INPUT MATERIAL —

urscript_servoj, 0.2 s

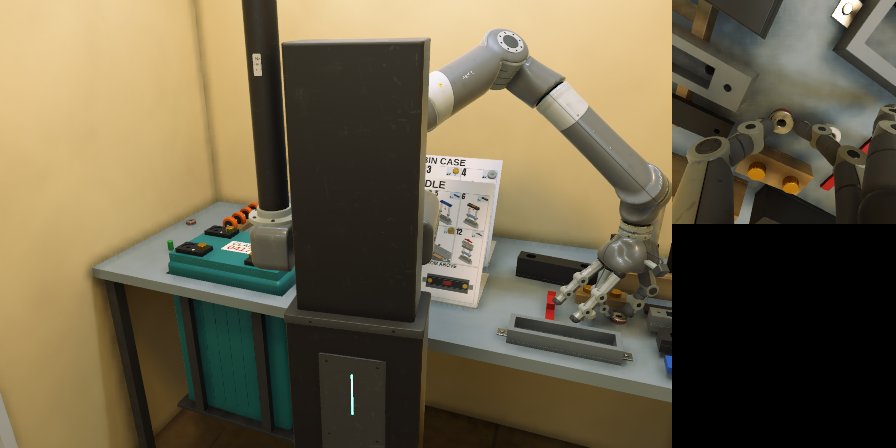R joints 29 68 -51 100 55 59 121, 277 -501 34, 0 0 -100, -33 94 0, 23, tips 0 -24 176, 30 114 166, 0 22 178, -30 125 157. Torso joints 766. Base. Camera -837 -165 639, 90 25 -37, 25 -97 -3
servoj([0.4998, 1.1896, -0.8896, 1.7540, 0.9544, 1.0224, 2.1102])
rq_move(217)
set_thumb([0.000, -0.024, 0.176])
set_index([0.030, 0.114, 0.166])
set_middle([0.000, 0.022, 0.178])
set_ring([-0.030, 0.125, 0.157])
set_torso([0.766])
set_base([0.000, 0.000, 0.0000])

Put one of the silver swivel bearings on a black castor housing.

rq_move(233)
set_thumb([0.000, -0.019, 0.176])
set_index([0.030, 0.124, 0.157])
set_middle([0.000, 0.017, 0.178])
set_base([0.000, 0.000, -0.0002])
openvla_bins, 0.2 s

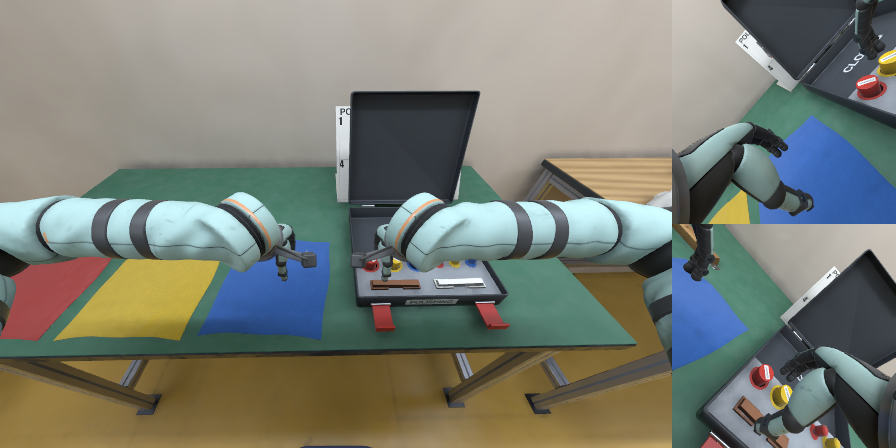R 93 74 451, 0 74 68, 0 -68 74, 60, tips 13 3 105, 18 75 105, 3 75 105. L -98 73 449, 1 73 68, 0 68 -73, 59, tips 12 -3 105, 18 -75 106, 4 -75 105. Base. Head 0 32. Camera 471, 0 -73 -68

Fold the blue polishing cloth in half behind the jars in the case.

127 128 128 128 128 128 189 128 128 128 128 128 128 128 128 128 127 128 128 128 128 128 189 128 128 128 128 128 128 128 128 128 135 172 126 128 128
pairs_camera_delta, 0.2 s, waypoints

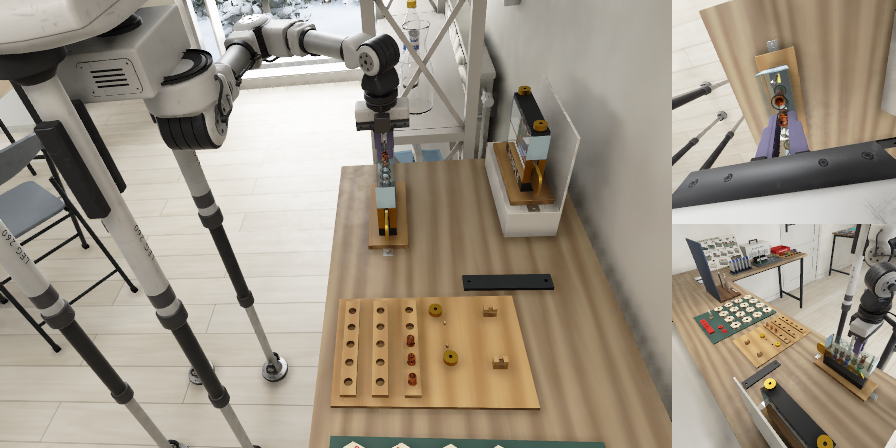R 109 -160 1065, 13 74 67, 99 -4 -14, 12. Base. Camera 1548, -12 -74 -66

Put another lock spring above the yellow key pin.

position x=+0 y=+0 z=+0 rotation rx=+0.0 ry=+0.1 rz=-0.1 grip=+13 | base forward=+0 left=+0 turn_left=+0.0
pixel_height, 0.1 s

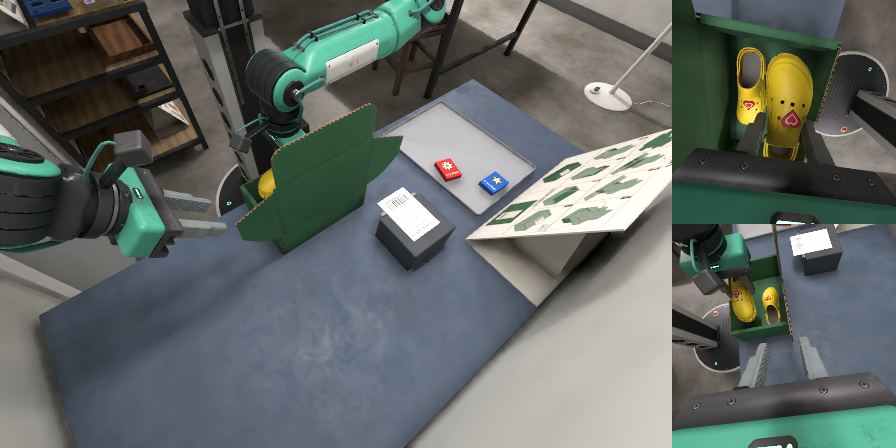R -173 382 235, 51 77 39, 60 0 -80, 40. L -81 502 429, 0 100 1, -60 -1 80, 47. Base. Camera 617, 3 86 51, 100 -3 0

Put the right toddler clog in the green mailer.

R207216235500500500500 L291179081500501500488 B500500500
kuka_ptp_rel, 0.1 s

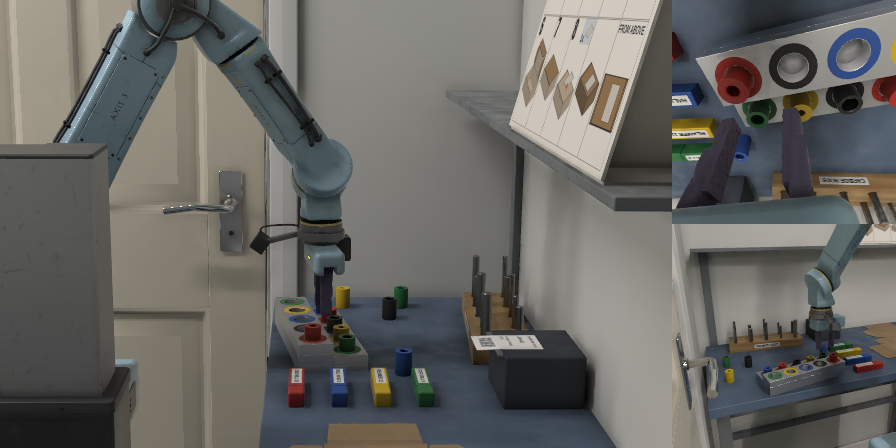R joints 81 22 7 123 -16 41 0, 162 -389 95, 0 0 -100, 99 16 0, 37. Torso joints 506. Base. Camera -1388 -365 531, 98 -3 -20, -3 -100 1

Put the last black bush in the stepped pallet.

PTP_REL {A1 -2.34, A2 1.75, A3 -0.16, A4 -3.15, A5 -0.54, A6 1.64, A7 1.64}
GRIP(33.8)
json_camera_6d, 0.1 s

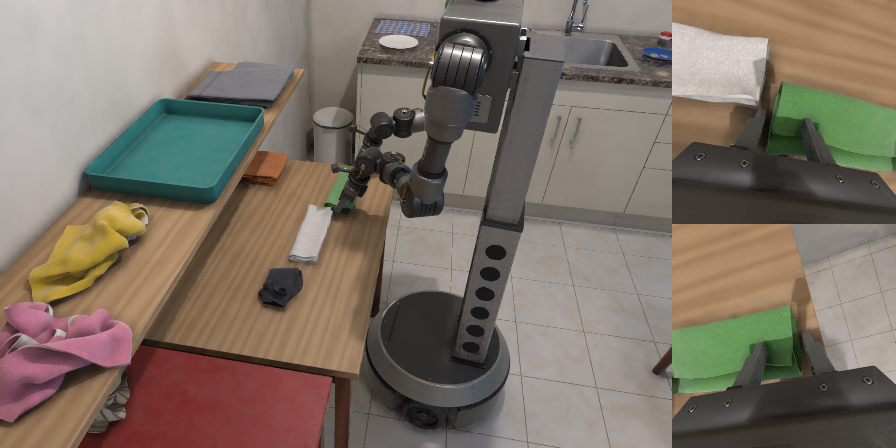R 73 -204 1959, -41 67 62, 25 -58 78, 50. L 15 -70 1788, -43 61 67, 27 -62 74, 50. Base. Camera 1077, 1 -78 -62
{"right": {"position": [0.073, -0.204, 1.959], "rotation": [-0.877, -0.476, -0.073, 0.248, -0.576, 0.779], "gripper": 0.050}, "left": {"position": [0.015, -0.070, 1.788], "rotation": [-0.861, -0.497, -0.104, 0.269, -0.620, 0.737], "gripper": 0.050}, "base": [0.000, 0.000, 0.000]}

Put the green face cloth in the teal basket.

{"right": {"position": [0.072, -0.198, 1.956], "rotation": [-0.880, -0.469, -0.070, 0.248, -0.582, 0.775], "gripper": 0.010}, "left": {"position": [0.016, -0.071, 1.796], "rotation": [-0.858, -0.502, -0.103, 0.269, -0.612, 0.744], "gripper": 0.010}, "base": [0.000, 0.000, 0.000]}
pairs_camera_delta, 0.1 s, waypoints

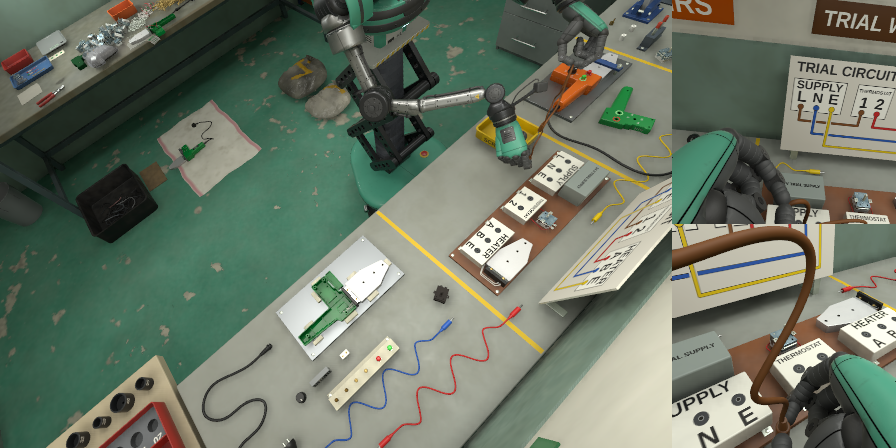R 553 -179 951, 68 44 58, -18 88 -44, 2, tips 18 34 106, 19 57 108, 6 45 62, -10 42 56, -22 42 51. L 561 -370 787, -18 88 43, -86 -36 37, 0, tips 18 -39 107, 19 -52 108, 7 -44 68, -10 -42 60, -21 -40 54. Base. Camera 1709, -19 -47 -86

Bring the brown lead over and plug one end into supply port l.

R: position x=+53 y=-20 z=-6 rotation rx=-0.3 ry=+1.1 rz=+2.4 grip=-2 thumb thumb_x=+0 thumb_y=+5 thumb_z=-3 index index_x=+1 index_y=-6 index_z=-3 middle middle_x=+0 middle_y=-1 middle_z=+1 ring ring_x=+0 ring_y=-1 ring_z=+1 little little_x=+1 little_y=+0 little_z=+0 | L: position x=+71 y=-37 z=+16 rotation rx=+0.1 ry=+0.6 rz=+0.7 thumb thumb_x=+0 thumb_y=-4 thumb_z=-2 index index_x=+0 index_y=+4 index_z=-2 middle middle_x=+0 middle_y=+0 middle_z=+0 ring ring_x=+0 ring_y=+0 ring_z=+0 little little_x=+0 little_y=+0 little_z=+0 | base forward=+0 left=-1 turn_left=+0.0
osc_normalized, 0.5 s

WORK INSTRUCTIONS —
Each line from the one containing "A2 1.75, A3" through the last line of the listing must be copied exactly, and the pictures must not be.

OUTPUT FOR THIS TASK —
PTP_REL {A1 -2.34, A2 1.75, A3 -0.16, A4 -3.15, A5 -0.54, A6 1.64, A7 1.64}
GRIP(33.8)
json_camera_6d, 0.1 s

R 73 -204 1959, -41 67 62, 25 -58 78, 50. L 15 -70 1788, -43 61 67, 27 -62 74, 50. Base. Camera 1077, 1 -78 -62
{"right": {"position": [0.073, -0.204, 1.959], "rotation": [-0.877, -0.476, -0.073, 0.248, -0.576, 0.779], "gripper": 0.050}, "left": {"position": [0.015, -0.070, 1.788], "rotation": [-0.861, -0.497, -0.104, 0.269, -0.620, 0.737], "gripper": 0.050}, "base": [0.000, 0.000, 0.000]}

Put the green face cloth in the teal basket.

{"right": {"position": [0.072, -0.198, 1.956], "rotation": [-0.880, -0.469, -0.070, 0.248, -0.582, 0.775], "gripper": 0.010}, "left": {"position": [0.016, -0.071, 1.796], "rotation": [-0.858, -0.502, -0.103, 0.269, -0.612, 0.744], "gripper": 0.010}, "base": [0.000, 0.000, 0.000]}
pairs_camera_delta, 0.1 s, waypoints

R 553 -179 951, 68 44 58, -18 88 -44, 2, tips 18 34 106, 19 57 108, 6 45 62, -10 42 56, -22 42 51. L 561 -370 787, -18 88 43, -86 -36 37, 0, tips 18 -39 107, 19 -52 108, 7 -44 68, -10 -42 60, -21 -40 54. Base. Camera 1709, -19 -47 -86

Bring the brown lead over and plug one end into supply port l.

R: position x=+53 y=-20 z=-6 rotation rx=-0.3 ry=+1.1 rz=+2.4 grip=-2 thumb thumb_x=+0 thumb_y=+5 thumb_z=-3 index index_x=+1 index_y=-6 index_z=-3 middle middle_x=+0 middle_y=-1 middle_z=+1 ring ring_x=+0 ring_y=-1 ring_z=+1 little little_x=+1 little_y=+0 little_z=+0 | L: position x=+71 y=-37 z=+16 rotation rx=+0.1 ry=+0.6 rz=+0.7 thumb thumb_x=+0 thumb_y=-4 thumb_z=-2 index index_x=+0 index_y=+4 index_z=-2 middle middle_x=+0 middle_y=+0 middle_z=+0 ring ring_x=+0 ring_y=+0 ring_z=+0 little little_x=+0 little_y=+0 little_z=+0 | base forward=+0 left=-1 turn_left=+0.0
osc_normalized, 0.5 s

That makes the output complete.